Table 4.
Characteristics of recombinant His-tagged NoxE of L. lactisTIL46 and the different variants produced in E. coli after purification on Ni-NTA agarose resin
| Protein | Amta (mg) | % Purityb | Particles with expected sizec | Sp actd (U/mg) | FAD/NoxE ratioe |
|---|---|---|---|---|---|
| NoxE | 2.5 | 100 | + | 130 ± 9 | 1 |
| NoxE_A144T | 2.6 | 100 | + | 137 ± 10 | − |
| NoxE_K384N | 3.5 | 100 | + | 139 ± 11 | − |
| NoxE_A303T | 0.3 | 9 | − | 0.13 ± 0.1 | ND |
| NoxE_A303G | 0.3 | 20 | − | 9 ± 8 | ND |
| NoxE_L299T | 6 | 100 | + | 35 ± 3 | 0.9 |
| NoxE_A300T | 2 | 100 | + | 123 ± 12 | 1 |
| NoxE_N302S | 0.4 | 38 | − | 53 ± 10 | ND |
| NoxE_G307S | 0.25 | 9 | − | 1 ± 1 | ND |
| NoxE_G307A | 0.35 | 6 | − | 2 ± 1 | ND |
Amount of protein retrieved in the elution fraction from the Ni-NTA column.
Estimated by SDS-PAGE (see Fig.

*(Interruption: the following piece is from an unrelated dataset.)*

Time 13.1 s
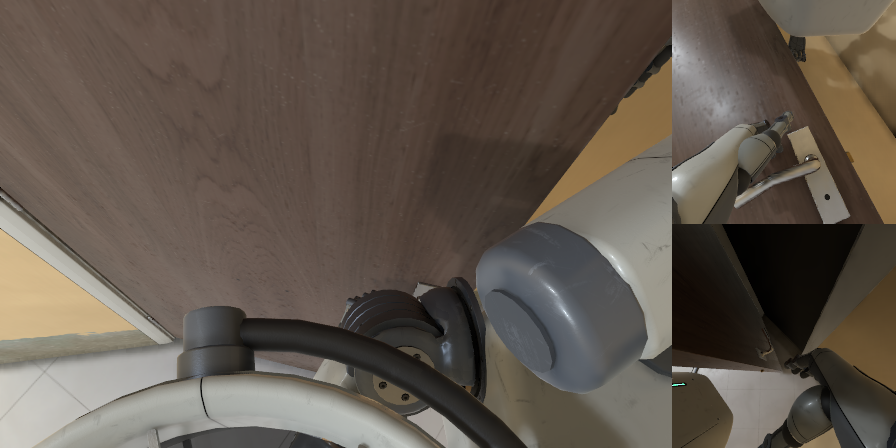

S2 in the supplemental material).
Presence (+) or absence (−) of particles with a hydrodynamic diameter of 8.7 nm (corresponding to an apparent molecular mass of 100 kDa) as determined by dynamic light scattering (see Fig. S3 in the supplemental material).

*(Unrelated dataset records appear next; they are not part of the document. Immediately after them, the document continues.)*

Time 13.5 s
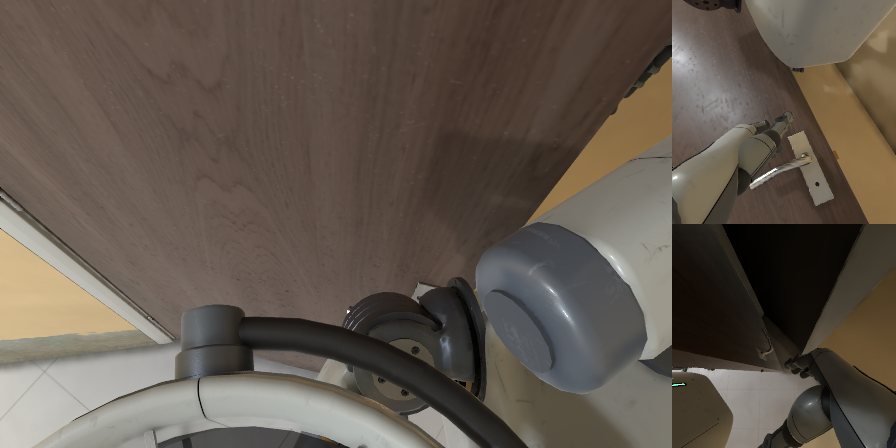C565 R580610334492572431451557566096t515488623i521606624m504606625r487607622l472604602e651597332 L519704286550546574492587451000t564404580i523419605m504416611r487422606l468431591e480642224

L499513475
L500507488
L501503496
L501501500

The data are means of 2 determinations ± standard deviations and take into account the percent purity of protein preparations estimated by SDS-PAGE. Activity was determined after reactivation with cysteine and FAD.
−, not determined; ND, not detected.